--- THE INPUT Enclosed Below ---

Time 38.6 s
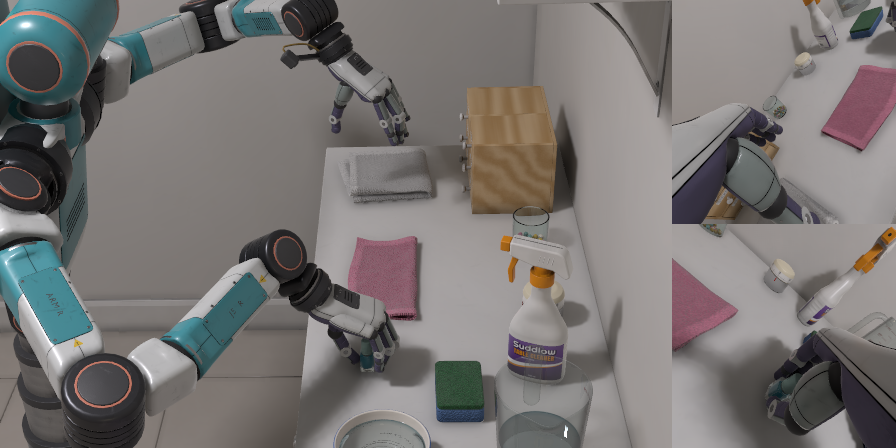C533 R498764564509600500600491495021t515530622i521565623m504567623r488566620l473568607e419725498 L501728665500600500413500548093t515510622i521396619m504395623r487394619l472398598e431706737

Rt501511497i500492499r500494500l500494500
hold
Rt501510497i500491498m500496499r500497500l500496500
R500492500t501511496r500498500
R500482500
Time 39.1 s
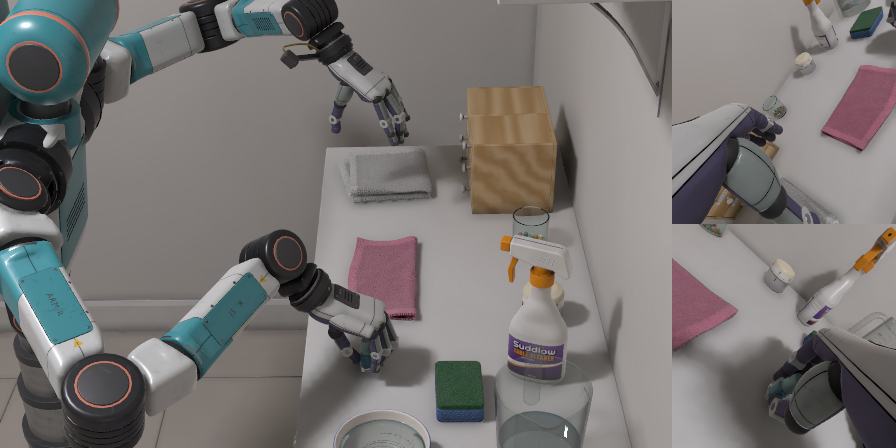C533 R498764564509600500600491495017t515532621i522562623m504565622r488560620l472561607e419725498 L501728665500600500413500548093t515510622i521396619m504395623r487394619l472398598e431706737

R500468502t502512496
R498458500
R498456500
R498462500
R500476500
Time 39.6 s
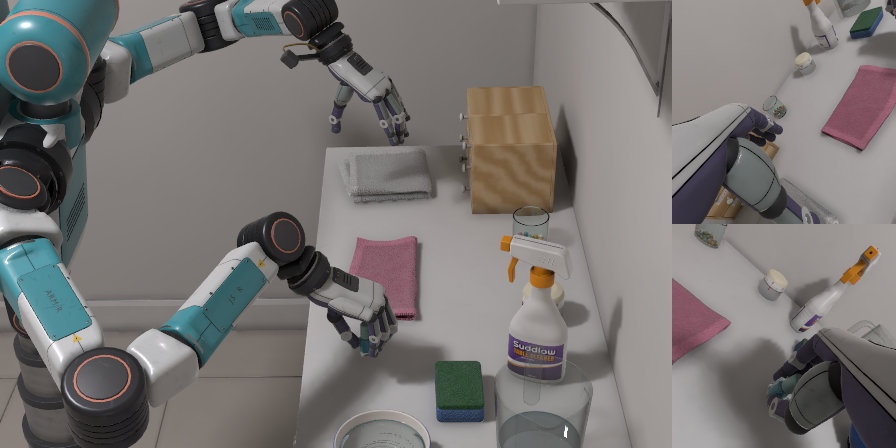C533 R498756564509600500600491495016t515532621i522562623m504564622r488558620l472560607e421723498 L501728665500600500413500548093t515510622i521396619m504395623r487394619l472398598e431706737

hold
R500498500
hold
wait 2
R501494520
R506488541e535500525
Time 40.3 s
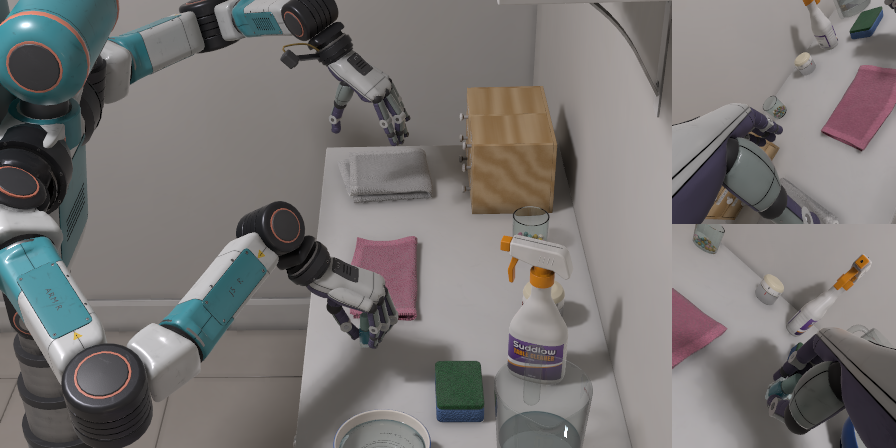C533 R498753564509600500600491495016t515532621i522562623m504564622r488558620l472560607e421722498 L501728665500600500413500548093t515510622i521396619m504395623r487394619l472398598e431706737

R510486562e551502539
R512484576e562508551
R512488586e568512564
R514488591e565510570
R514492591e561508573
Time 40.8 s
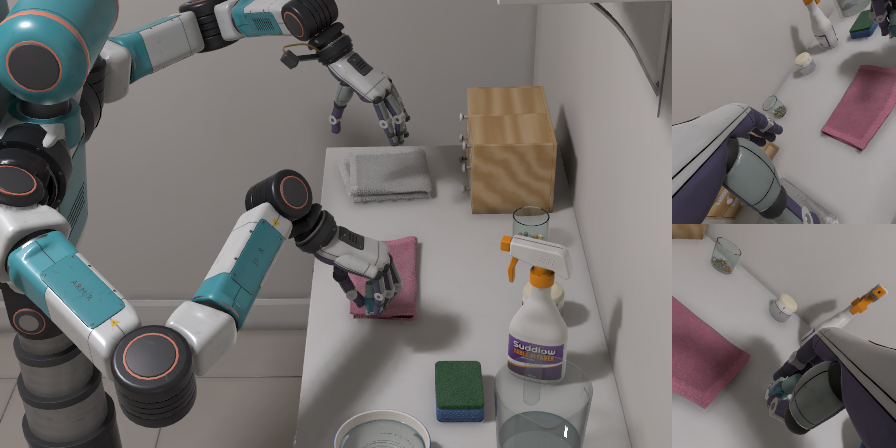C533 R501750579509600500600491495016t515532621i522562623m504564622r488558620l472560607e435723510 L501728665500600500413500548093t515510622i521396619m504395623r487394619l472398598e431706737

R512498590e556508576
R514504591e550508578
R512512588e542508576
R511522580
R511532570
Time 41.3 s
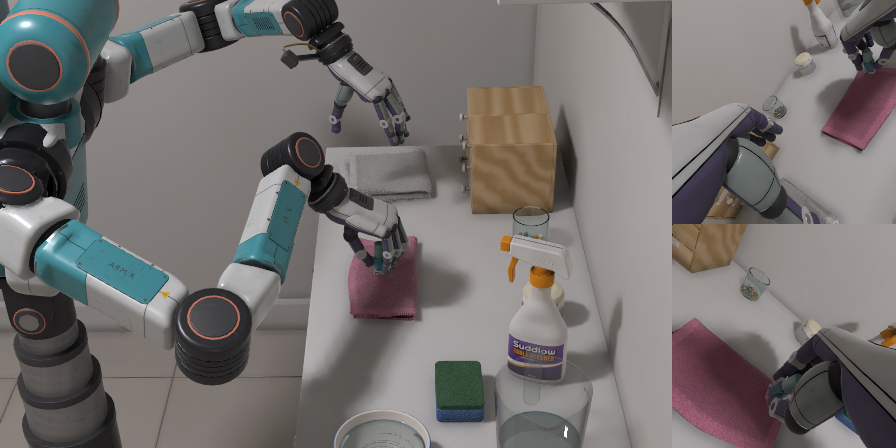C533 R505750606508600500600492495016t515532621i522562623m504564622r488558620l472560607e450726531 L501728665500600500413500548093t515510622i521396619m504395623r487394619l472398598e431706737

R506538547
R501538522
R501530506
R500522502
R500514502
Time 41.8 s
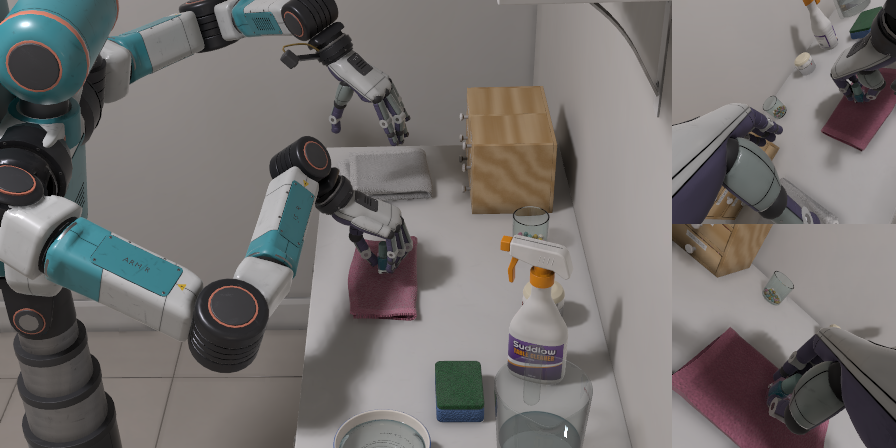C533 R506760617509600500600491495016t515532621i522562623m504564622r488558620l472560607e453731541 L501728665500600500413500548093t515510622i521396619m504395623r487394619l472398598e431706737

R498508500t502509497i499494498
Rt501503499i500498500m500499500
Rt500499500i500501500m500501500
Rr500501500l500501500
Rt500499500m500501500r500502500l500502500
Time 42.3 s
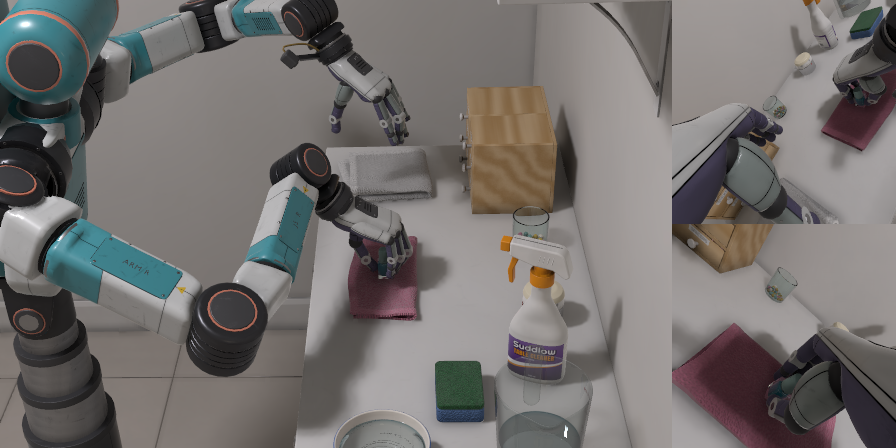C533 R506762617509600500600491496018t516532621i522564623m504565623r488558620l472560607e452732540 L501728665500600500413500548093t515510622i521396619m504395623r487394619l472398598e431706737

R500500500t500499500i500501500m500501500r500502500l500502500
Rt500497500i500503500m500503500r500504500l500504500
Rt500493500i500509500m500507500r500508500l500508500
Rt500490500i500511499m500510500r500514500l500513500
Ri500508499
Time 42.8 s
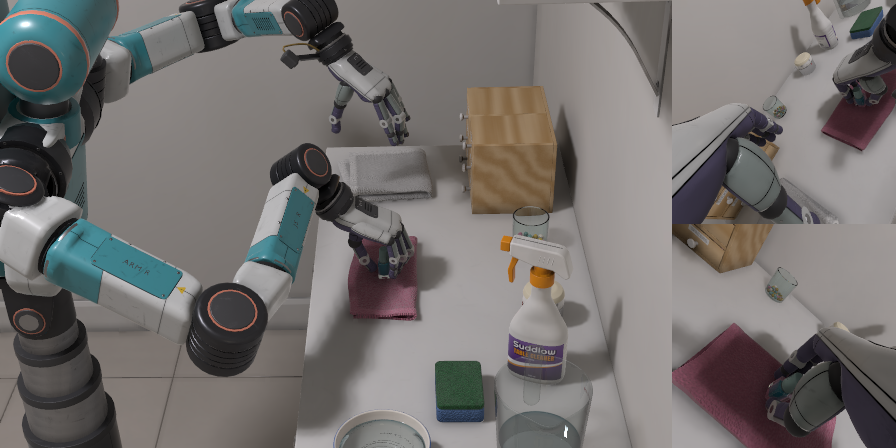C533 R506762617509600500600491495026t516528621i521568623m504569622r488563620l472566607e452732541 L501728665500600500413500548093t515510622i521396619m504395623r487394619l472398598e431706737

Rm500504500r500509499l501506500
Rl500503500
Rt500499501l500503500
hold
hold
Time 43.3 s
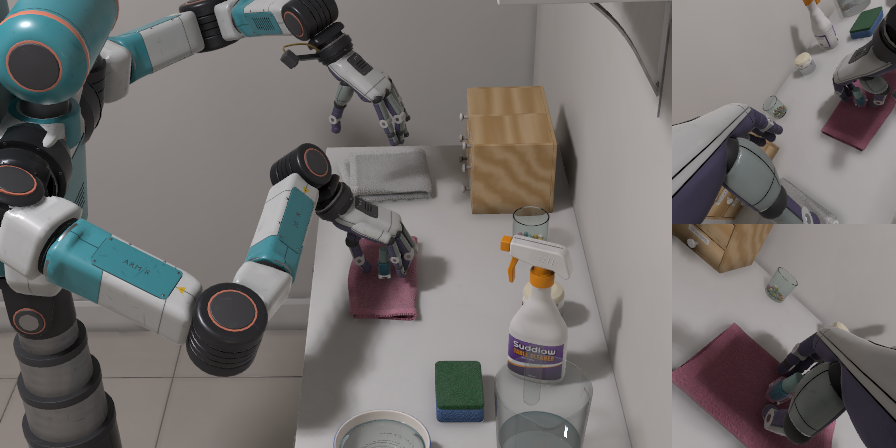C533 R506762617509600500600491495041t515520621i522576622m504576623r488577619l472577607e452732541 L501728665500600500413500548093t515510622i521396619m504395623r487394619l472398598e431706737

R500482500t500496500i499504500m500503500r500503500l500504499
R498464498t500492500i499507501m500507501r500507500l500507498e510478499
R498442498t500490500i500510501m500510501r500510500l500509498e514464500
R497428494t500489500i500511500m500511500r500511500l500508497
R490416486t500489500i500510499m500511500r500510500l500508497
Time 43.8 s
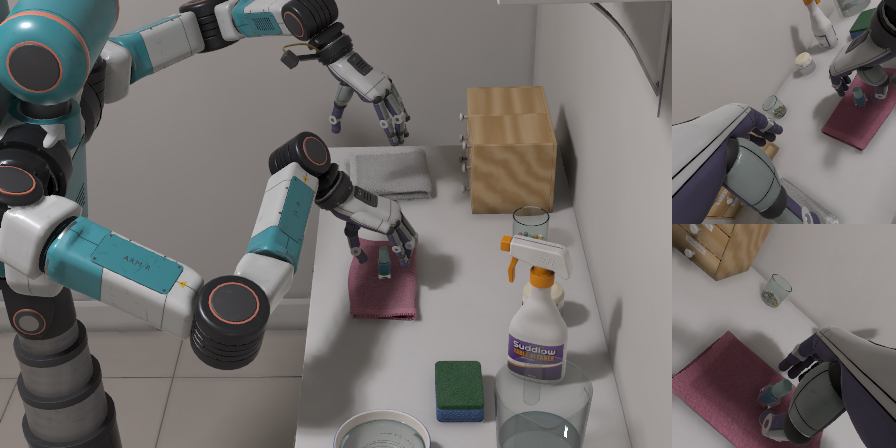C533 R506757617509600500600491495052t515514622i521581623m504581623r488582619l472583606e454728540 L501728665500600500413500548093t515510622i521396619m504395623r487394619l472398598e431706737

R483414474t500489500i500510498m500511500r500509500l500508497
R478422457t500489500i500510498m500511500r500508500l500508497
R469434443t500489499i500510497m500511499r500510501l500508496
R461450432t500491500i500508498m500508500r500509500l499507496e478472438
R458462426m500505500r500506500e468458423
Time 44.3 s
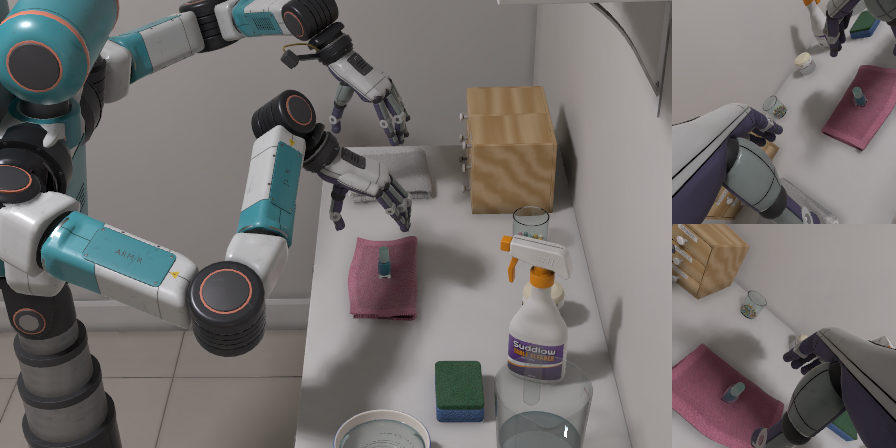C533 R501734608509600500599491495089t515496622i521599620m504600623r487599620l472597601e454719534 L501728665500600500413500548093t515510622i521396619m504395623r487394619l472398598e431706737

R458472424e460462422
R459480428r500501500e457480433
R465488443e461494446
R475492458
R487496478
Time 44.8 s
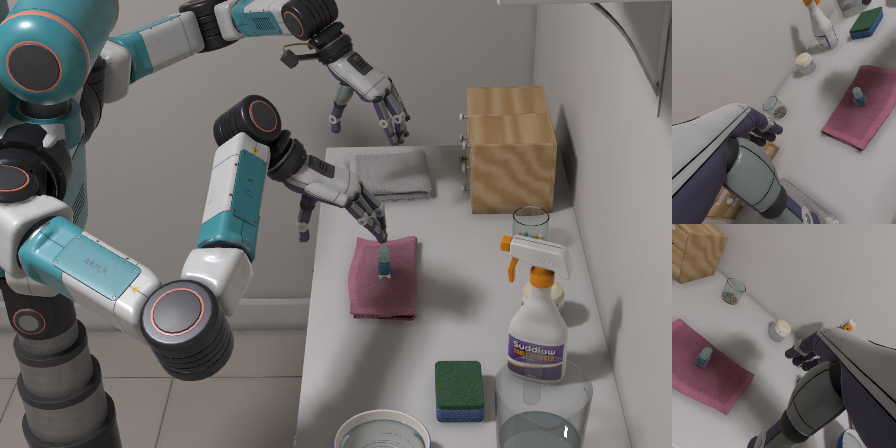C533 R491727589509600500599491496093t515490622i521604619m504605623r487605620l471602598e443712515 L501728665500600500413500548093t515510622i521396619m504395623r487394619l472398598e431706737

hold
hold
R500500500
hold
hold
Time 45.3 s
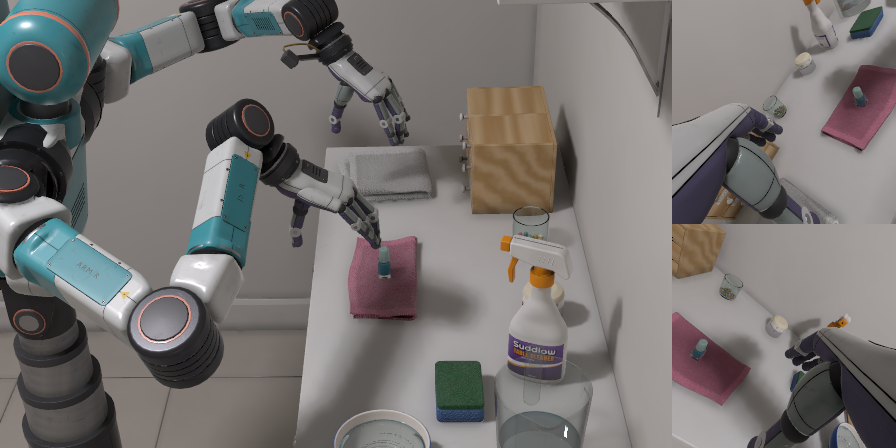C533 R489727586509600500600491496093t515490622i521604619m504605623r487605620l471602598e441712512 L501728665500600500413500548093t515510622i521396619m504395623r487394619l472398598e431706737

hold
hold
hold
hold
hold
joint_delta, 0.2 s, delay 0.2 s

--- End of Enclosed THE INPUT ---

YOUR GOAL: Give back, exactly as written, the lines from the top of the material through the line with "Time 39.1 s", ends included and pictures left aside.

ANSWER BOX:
Time 38.6 s
C533 R498764564509600500600491495021t515530622i521565623m504567623r488566620l473568607e419725498 L501728665500600500413500548093t515510622i521396619m504395623r487394619l472398598e431706737

Rt501511497i500492499r500494500l500494500
hold
Rt501510497i500491498m500496499r500497500l500496500
R500492500t501511496r500498500
R500482500
Time 39.1 s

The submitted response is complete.